Wary silence from Arab countries over Iran deal

By REUTERS
November 24, 2013 14:00
1 minute read.

Iran's nuclear deal with global powers was met with wary silence from Arab states on Sunday, with Iran's only two Arab friends Iraq and Syria welcoming the accord but others keeping their opinions to themselves.

All Arab countries apart from Syria and Iraq are ruled by Sunni Muslims who mainly regard Shi'ite Iran as a foe and have been deeply uneasy over the prospect of any rapprochement with the West that would benefit Tehran.




Arab leaders worry that the deal, under which Iran is being given relief from sanctions in return for curbs to its nuclear programme, signals a thaw in the 30 years of hostility between Tehran and Washington which will give Iran more regional clout.




"I am afraid Iran will give up something on [its nuclear programme] to get something else from the big powers in terms of regional politics. And I'm worrying about giving Iran more space or a freer hand in the region," said Abdullah al-Askar, chairman of Saudi Arabia's appointed Shoura Council, a quasi-parliament that advises the government on policy.
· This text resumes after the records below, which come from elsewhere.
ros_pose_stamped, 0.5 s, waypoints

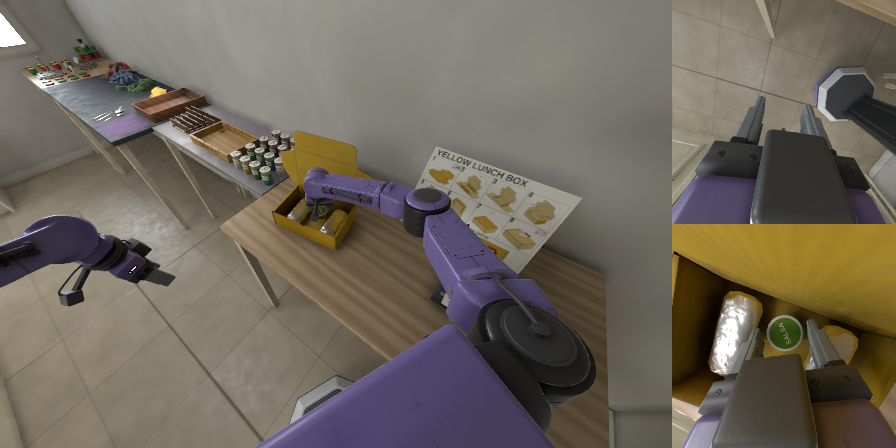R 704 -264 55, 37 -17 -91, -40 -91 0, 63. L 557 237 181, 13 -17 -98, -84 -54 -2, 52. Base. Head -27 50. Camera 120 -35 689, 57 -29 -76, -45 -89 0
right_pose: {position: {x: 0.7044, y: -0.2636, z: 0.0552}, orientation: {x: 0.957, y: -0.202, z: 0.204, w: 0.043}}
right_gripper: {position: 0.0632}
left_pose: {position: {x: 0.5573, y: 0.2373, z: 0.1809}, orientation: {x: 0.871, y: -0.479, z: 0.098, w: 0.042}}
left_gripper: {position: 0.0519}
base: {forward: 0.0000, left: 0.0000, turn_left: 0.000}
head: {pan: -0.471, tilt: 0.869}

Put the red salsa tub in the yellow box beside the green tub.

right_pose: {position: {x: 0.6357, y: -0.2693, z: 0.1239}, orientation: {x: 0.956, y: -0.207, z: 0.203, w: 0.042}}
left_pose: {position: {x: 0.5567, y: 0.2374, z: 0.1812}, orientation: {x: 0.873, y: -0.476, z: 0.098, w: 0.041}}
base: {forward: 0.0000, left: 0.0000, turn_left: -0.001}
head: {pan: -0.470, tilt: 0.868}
"The government of Iran, month after month, has proven that it has an ugly agenda in the region, and in this regard no one in the region will sleep and assume things are going smoothly," Askar said.




At the time he spoke, Saudi Arabia had yet to give any official response, and Askar stressed that he was giving his personal views. Other Sunni-ruled Arab states also had yet to respond on Sunday.